Partial Application for real

Intuitive Solutions

While working on a library recently, I came across an elegant use of partial application.

How would we model the first monday in any given month. Firstly I needed a way of passing around the concept of a month which ends up being simply fromGregorian applied to a year and month index.

The type signature being: fromGregorian :: Integer -> Int -> Int -> Day

So, a month, when partially applied, becomes a function taking an Int and returning a Day which is exactly what we want.

A common scenario for a bank holiday library is “first monday in month” and with our ability to pass in “months” to a function we define it this way:

[jan, feb, mar] = map (fromGregorian 1999) [1,2,3]

firstMondayIn month = addDays offset (month 07)
  where
    offset = negate (weekIndex (month 02))

weekIndex day = toModifiedJulianDay day `mod` 7

The most difficult part here was figuring out how Julian time worked, but the solution ends up being super readable.

The other scenario for describing US bank holidays is the case where a holiday falls on a weekend.

january_holidays = [weekendHolidayFrom (jan 1), weekendHolidayFrom (jan 20)]
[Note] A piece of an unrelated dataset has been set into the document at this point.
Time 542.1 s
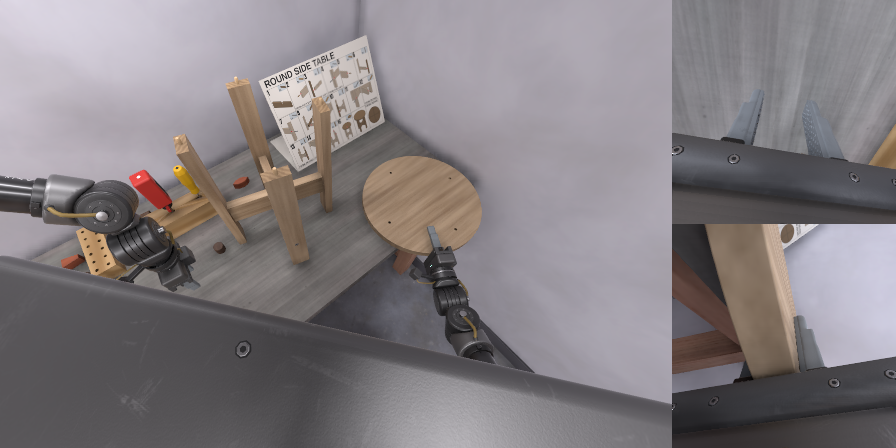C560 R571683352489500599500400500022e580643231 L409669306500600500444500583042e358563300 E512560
weekendHolidayFrom :: Day -> Maybe Day
weekendHolidayFrom d = case weekIndex d of
  3 -> Nothing            -- saturday
  4 -> Just (addDays 1 d) -- sunday
  _ -> Just d

From here, we have a list of Maybe Day’s so we need to filter them down to Days. There’s probably a better way of doing this, but I used mapMaybe because of the type: (a -> Maybe b) -> [a] -> [b]

mapMaybe id january_holidays

The subtle benefit

There is plenty said about the benefits of partial application or the lack thereof, but this isn’t really about that. It’s about the ease of prototyping this sort of solution. From what I can tell, the equivalent ruby solution would not have been as clean, because of the lack of first class partial application.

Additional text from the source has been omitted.